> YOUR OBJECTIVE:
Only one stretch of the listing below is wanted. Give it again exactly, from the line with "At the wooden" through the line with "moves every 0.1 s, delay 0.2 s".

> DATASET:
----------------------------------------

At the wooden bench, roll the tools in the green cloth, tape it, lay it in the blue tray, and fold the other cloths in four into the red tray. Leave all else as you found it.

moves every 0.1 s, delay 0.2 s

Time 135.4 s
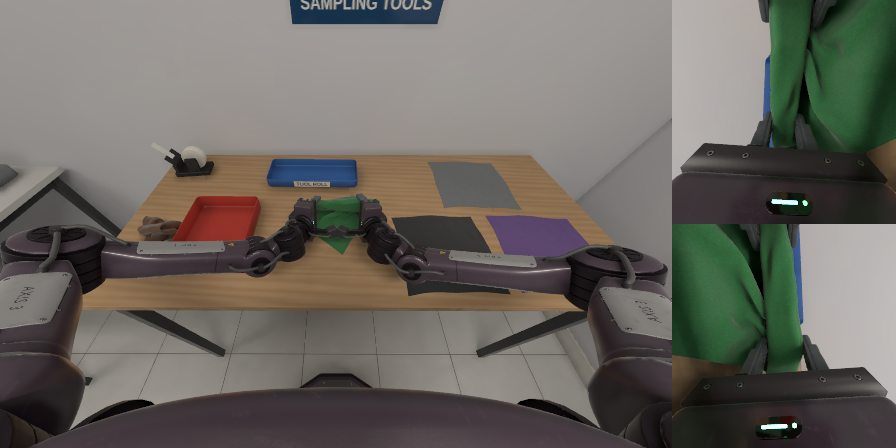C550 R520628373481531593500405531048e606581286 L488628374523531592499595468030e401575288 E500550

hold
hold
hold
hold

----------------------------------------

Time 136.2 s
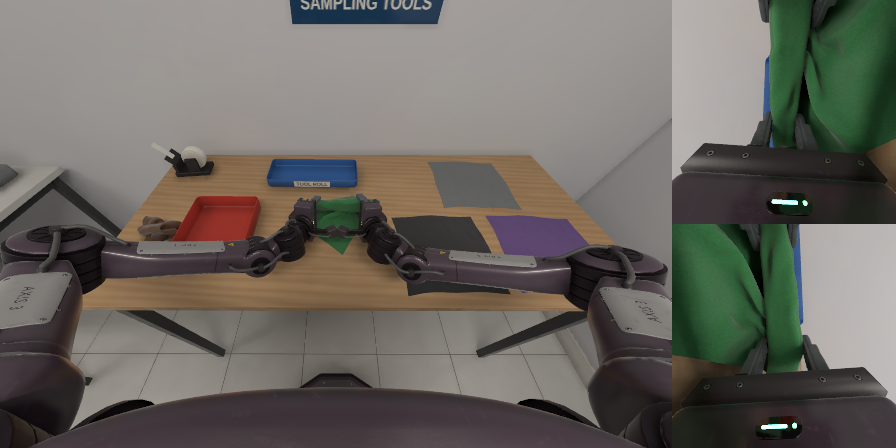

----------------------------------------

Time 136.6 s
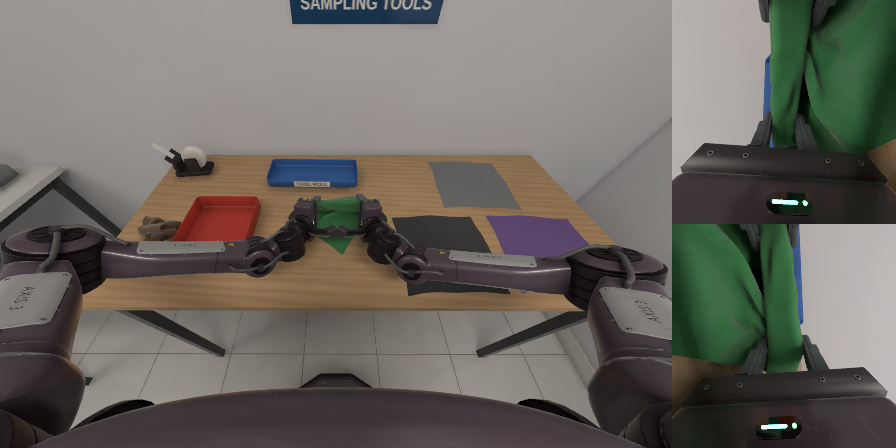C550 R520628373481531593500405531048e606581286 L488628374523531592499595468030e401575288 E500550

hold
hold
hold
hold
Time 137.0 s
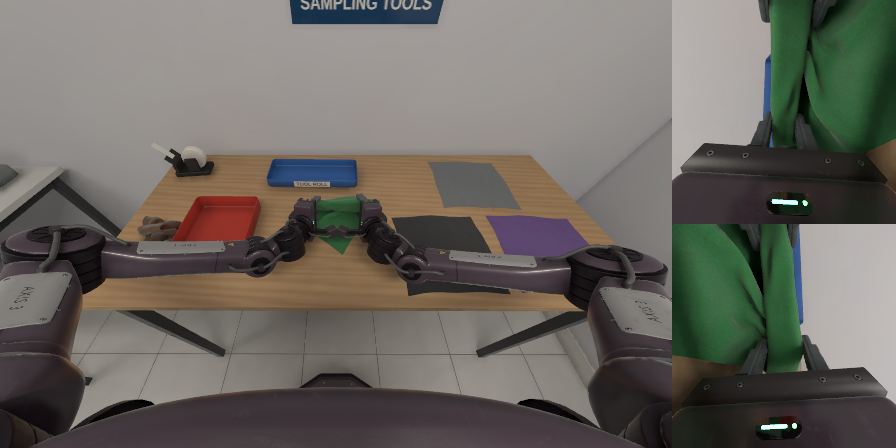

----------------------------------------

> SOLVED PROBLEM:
At the wooden bench, roll the tools in the green cloth, tape it, lay it in the blue tray, and fold the other cloths in four into the red tray. Leave all else as you found it.

moves every 0.1 s, delay 0.2 s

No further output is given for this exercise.